次に、実施の形態3に係る外気処理ユニット201及びそれを搭載した外気調和機200について説明する。図20は、実施の形態3に係る外気調和機200の外気処理ユニット201の模式図である。
【0083】
実施の形態3は、実施の形態1の外気調和機200を一部変更したものであり、外気処理ユニット201及び外気調和機200の全体構成は実施の形態1と同様であるため、図示及び説明を省略し、同様あるいは相当部分には同じ符号を付している。
【0084】
実施の形態3の外気処理ユニット201は図20に示すように、暖房運転において第1熱交換器10で発生する凝縮水51の滴下孔4から第2熱交換器11までの滴下経路80において、滴下水52の浄水を行なう浄水機構42を設ける。
【0085】
浄水機構42は、滴下水52内の埃等の異物、細菌・ウイルス等を除去あるいは不活性化する機構である。浄水機構42としては、フィルタ、活性炭、イオン交換膜、CDI(電気脱イオン装置)を用いた異物除去手段、放電、UV、ストリーマ照射手段及び銀、白金、光触媒(酸化チタン+光)などの触媒を用いた殺菌、ウイルス不活化手段があげられる。
【0086】
浄水機構42は、室内空間300で汚染された還気から第1熱交換器10で凝縮する凝縮水51について、第2熱交換器11へ滴下する重力を駆動力に浄水する。浄水機構42が除去した異物は、例えば第2熱交換器11へ滴下しない凝縮水51により排水孔5などを経由し外気調和機200外へ排出される。
【0087】
<実施の形態3の効果>
以上、実施の形態3の外気調和機200の外気処理ユニット201は、浄水機構42により滴下水52の浄水を行なうことにより、室内空間300の衛生環境を改善することができる。
【0088】
実施の形態4.
次に、実施の形態4に係る外気処理ユニット201及びそれを搭載した外気調和機200について説明する。
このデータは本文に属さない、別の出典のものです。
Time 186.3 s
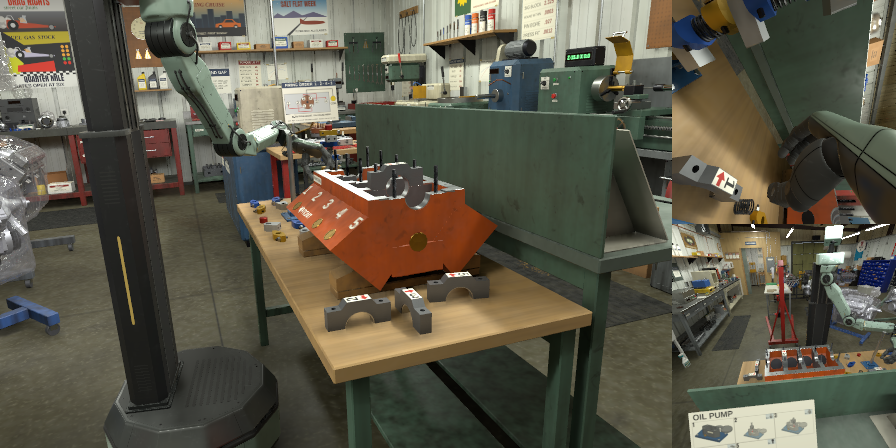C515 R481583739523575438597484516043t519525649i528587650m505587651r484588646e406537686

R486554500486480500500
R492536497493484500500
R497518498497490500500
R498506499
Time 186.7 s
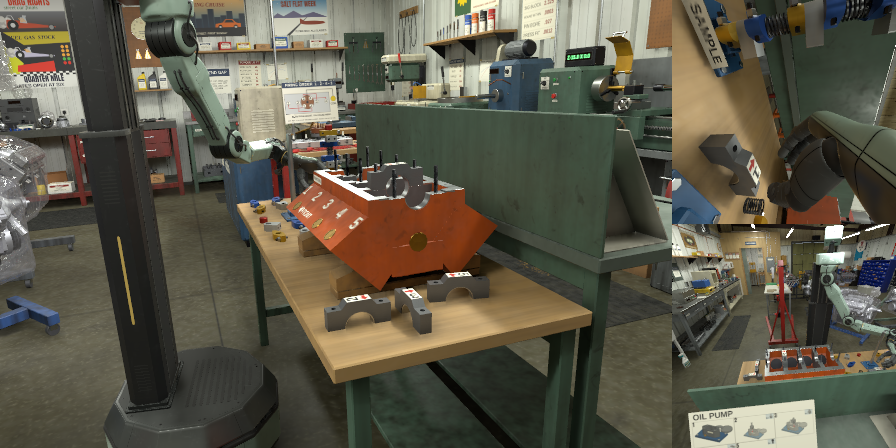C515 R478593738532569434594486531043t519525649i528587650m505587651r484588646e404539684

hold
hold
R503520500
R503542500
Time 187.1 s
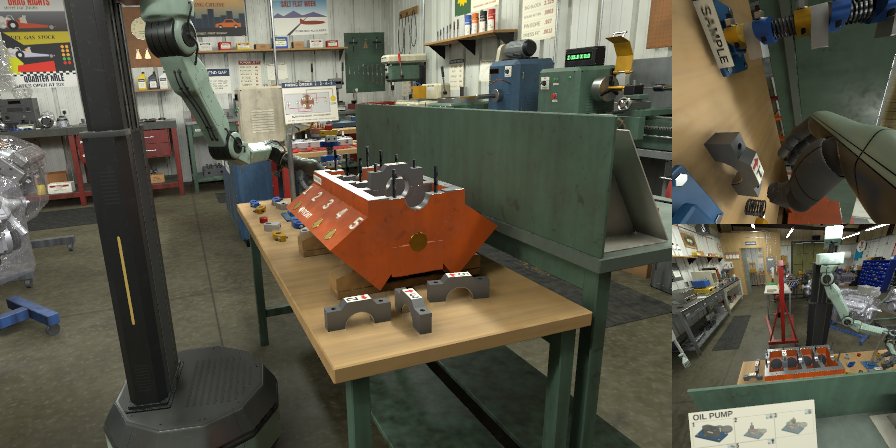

図21は、実施の形態4に係る外気調和機200の外気処理ユニット201の模式図である。図22及び図23は、実施の形態4に係る外気調和機200の全熱交換器43内の気流を示す模式図である。本実施の形態4は、実施の形態1の外気調和機200を一部変更したものであり、外気処理ユニット201及び外気調和機200の全体構成は実施の形態1と同様であるため、図示及び説明を省略し、同様あるいは相当部分には同じ符号を付している。
【0089】
実施の形態4に係る外気調和機200は、図22に示すように全熱交換器43を備え、第1熱交換器10は室内空間300から屋外空間301への排気経路において全熱交換器43の下流に位置する。全熱交換器43は、排気側経151及び給気側経路152を有する。全熱交換器43は、換気によって失われる空調エネルギーの全熱を交換回収する。
【0090】
また、図23に示すように、第2熱交換器11は、屋外空間301から室内空間300への給気経路において全熱交換器43の下流に位置する。
【0091】
<実施の形態4の効果>
実施の形態4の外気調和機200では、第1熱交換器10に流れる気流の温度ムラが低減し、第1熱交換器10の伝熱面あたりの凝縮水生成量が向上し、同一入力当たりの温湿度制御性が向上する。
【0092】
また、本実施の形態4の外気調和機200では、排気経路上で全熱交換器43の上流に第1熱交換器10が位置する配置に対して、全熱交換器43を流れる給気と排気との間の温湿度差が大きくなり、同一入力当たりの温湿度制御性が向上する。
【0093】
特に、第2熱交換器11を給気経路上に全熱交換器43の下流に備えることで、第1熱交換器10からの凝縮水51の滴下量あたりの第2熱交換器11と還気RAとの温度差が小さくなり、第2熱交換器11の伝熱面積が凝縮水51により濡れる領域が増える。
【0094】
また、図22に示すように、全熱交換器43の排気経路151下流の第1熱交換器10は、フィン間に凝縮水51を多く含む。全熱交換器43内において、排気経路151の空気中の水分53は、第1熱交換器10において水を保湿する排気経路下流よりも、乾燥空気が流れる水分53が少ない給気経路152側に多く移動し、湿度交換が促進する。以上により、一入力当たりの温湿度制御性が向上し、快適性と衛生環境が改善する。
【0095】
なお、第1熱交換器10から全熱交換器43へ凝縮水51が滴下しないように垂直上方向から全熱交換器43側への傾斜を小さくするなどして構成することで、全熱交換器43における温度交換を阻害することなく動作できる。
【0096】
実施の形態は、例として提示したものであり、請求の範囲を限定することは意図していない。実施の形態は、その他の様々な形態で実施されることが可能であり、実施の形態の要旨を逸脱しない範囲で、種々の省略、置き換え、変更を行なうことができる。これら実施の形態及びその変形は、実施の形態の範囲及び要旨に含まれる。
【符号の説明】
【0097】
1 フィン、2 伝熱管、3 ドレン受け、4 滴下孔、4_1 入口、4_2 出口、4a 開いた滴下孔、4b 閉じた滴下孔、5 排水孔、6 多孔質体、10 第1熱交換器、11 第2熱交換器、12 給気ファン、13 排気ファン、14 圧縮機、15 四方弁、16 冷媒配管、17 絞り装置、18 空気ダクト、19 ダンパー、20 冷媒流路、21 流路、22 第2熱交換器の重力方向上側の壁面、31 第3熱交換器、41 流量調節機構、42 浄水機構、43 全熱交換器、44 温度測定部、45 制御装置、51 凝縮水、52 滴下水、53 空気中の水分、80 滴下経路、110 重力方向、120 滴下水が流れる領域、121 滴下水が流れない領域、130 伝熱管2の延伸方向、131 伝熱管2の配列方向、140 壁面22と第2熱交換器11の最近接部、151 全熱交換器内の排気側経路、152 全熱交換器内の給気側経路、200 外気調和機、201 外気処理ユニット、202 熱源機ユニット、203_1、203_2 送風ユニット、300 室内空間、301 屋外空間、303 壁、304 設置空間、EA 排気、OA 外気、RA 還気、SA 給気、HRF 外気暖房の冷媒の流れ方向、CRF 外気冷房の冷媒の流れ方向。